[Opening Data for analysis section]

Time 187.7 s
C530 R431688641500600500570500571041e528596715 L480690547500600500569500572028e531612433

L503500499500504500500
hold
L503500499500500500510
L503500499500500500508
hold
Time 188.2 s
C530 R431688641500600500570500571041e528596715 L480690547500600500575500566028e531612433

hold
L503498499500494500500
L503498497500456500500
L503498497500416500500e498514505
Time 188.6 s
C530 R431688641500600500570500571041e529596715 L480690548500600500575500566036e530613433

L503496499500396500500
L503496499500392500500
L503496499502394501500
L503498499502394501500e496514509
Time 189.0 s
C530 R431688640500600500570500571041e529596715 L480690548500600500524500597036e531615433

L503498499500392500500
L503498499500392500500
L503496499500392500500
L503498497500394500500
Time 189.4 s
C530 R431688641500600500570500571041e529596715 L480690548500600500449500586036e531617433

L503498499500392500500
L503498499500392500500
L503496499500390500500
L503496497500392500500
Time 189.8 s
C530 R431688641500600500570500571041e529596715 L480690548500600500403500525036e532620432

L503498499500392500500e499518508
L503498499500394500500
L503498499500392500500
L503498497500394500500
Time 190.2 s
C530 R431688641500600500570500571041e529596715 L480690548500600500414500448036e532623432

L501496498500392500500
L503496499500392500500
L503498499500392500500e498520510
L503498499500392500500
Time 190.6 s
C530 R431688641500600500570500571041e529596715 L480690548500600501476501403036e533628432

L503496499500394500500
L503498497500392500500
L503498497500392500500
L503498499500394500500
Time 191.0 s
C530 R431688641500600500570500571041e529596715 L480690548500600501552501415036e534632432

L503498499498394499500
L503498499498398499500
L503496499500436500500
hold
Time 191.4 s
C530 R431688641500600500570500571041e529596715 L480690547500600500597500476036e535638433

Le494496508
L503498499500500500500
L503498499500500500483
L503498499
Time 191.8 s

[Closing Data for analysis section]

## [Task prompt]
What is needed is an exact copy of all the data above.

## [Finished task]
Time 187.7 s
C530 R431688641500600500570500571041e528596715 L480690547500600500569500572028e531612433

L503500499500504500500
hold
L503500499500500500510
L503500499500500500508
hold
Time 188.2 s
C530 R431688641500600500570500571041e528596715 L480690547500600500575500566028e531612433

hold
L503498499500494500500
L503498497500456500500
L503498497500416500500e498514505
Time 188.6 s
C530 R431688641500600500570500571041e529596715 L480690548500600500575500566036e530613433

L503496499500396500500
L503496499500392500500
L503496499502394501500
L503498499502394501500e496514509
Time 189.0 s
C530 R431688640500600500570500571041e529596715 L480690548500600500524500597036e531615433

L503498499500392500500
L503498499500392500500
L503496499500392500500
L503498497500394500500
Time 189.4 s
C530 R431688641500600500570500571041e529596715 L480690548500600500449500586036e531617433

L503498499500392500500
L503498499500392500500
L503496499500390500500
L503496497500392500500
Time 189.8 s
C530 R431688641500600500570500571041e529596715 L480690548500600500403500525036e532620432

L503498499500392500500e499518508
L503498499500394500500
L503498499500392500500
L503498497500394500500
Time 190.2 s
C530 R431688641500600500570500571041e529596715 L480690548500600500414500448036e532623432

L501496498500392500500
L503496499500392500500
L503498499500392500500e498520510
L503498499500392500500
Time 190.6 s
C530 R431688641500600500570500571041e529596715 L480690548500600501476501403036e533628432

L503496499500394500500
L503498497500392500500
L503498497500392500500
L503498499500394500500
Time 191.0 s
C530 R431688641500600500570500571041e529596715 L480690548500600501552501415036e534632432

L503498499498394499500
L503498499498398499500
L503496499500436500500
hold
Time 191.4 s
C530 R431688641500600500570500571041e529596715 L480690547500600500597500476036e535638433

Le494496508
L503498499500500500500
L503498499500500500483
L503498499
Time 191.8 s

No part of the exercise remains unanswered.